得意不好说“你讲话我听不懂”,憋了半天结结巴巴道歉说:“对不起,我弄错了。”

倔老头摇摇头,拿了几个床单,陪着得意一起上楼给病房送去。

之后得意没事时经常跟着工人们学习打扫病房,时间久了就跟Joe熟了。

某天,一个病人弄错了出院时间,提前一天到前台要求办理出院手续,正好其他护士不在,得意查了系统,告诉他是明天出院。

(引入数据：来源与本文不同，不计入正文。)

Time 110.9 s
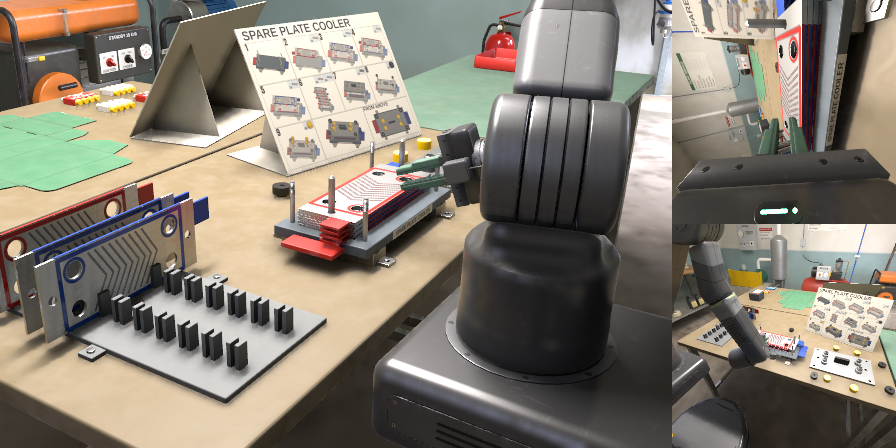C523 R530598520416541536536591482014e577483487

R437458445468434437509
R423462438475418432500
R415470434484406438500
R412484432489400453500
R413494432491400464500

对方不信,坚称就是今天,而且越说越气,拍着桌子要投诉得意。

直到别的护士赶到才解了僵局。病人大概是回家心切,弄清楚是自己搞错后还是继续发脾气,埋怨了半天,说得意没解释清楚。

事后女儿躲到厕所哭了一场,抹着眼泪出来时,正好碰到Joe推着清洁车经过。

Joe问她怎么了,小丫头委屈得不行,依然谨记医院不让随便议论病人的规定,红着眼圈说没事儿。

老爷子看得意不肯说,沉默了一会儿,问她:“你喜欢吃口香糖吗?”得意点头。

于是Joe摸摸索索掏了半天兜,伸出手。得意一看,手是空的,啥都没有。

Joe一脸神秘地在空中抓了一把,再摊开手,手心里多了一个绿色包装的口香糖。

小丫头开心地接过糖,正要道谢,Joe又问她:“你最喜欢的颜色是什么?”得意说:“紫色。”

于是Joe又在空中抓了几把,然后双手对着一拍。再摊开,一个紫色包装的口香糖。

他把这个紫色口香糖放到得意手里,像给小孙女发糖的爷爷一样耐心地交代:“那个绿色的你今天吃,这个紫色的收起来,留着下回不开心的时候再吃……记住了吗?”